が、当のゾディアスは隣の肝の小さな男のことなど、まったく眼中にないようだった。
「汲んでやらねえかよ、そこんとこはよ」
盛り上がった胸筋の前で腕を組み、ちょっと首をかしげるようにして佐竹の顔をちらりと見てくる。
「…………」
手許の文書を見つめて黙してしまった佐竹を眺めて、ディフリードが苦笑したようだった。
「まあ、こう言ってはなんなんだけどね。我々としても、君の能力を当てにしていると、そういうことなんだよね」
「……は?」
意外な台詞に目を上げると、美々しい菫色の瞳が悪戯っぽい色を湛えて笑っていた。ディフリードはちらっとゾディアスを目を見交わすと、言葉を続ける。

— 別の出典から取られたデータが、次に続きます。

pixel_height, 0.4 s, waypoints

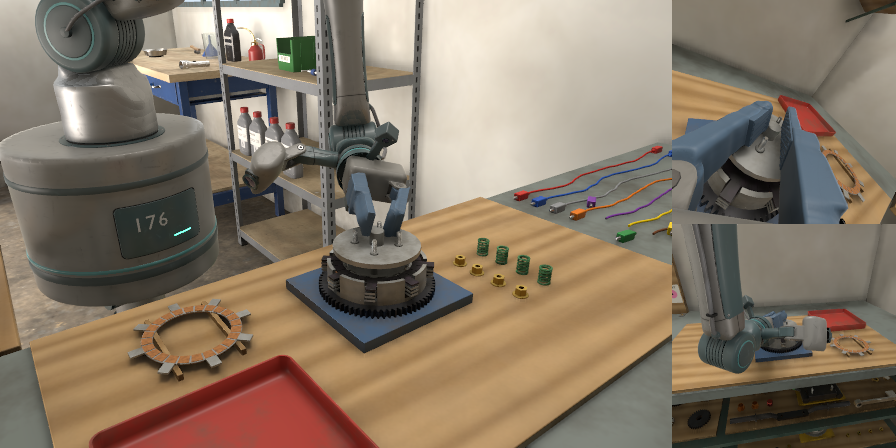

「ヨシュア殿下の許可は頂いてある。今後、我々は本格的に、あの<白き鎧>の調査に着手することになった」
佐竹は目を瞠った。
(<鎧>の、調査……?)
「その正確な場所と、操作方法。まずはそこからだ。さらに<鎧の稀人>の何たるか、そして<鎧>のこれまでの歴史的な成り立ちや経緯。それらについても詳細な調査をしたいと考えている」
「…………」
「となれば当然、古代の文物を読み解く能力が必要になるだろう。ついては、君や優秀な書庫の面々にも協力を仰ぎたい。……と、要するにそういう話なんだよね」
ディフリードはさもなんでもないことのようにさらさらと説明している。だがその内容は到底、そんな簡単なものではなかった。
この国にあって、今まで<白き鎧>の扱いは、ほとんど「禁忌」とでも呼ぶべきものだった。つまり「最高機密」としてのそれだったのだ。それに比べれば、これはまさに百八十度の方針転換と言っていい。
驚くべきことだった。どうやら自分がのんびりと眠っていた間に、王宮内上層部ではそういう話になったものであるらしい。
ゾディアスが顎を掻きながらのんびり言った。
「まあなあ。今までなら、頭の固えおっさんどもが大反対してたとこなんだけどよ──」
ここで言う「おっさんども」というのは要するに、この国の重臣であるところの将軍たちや大臣たちのことを指すのであろう。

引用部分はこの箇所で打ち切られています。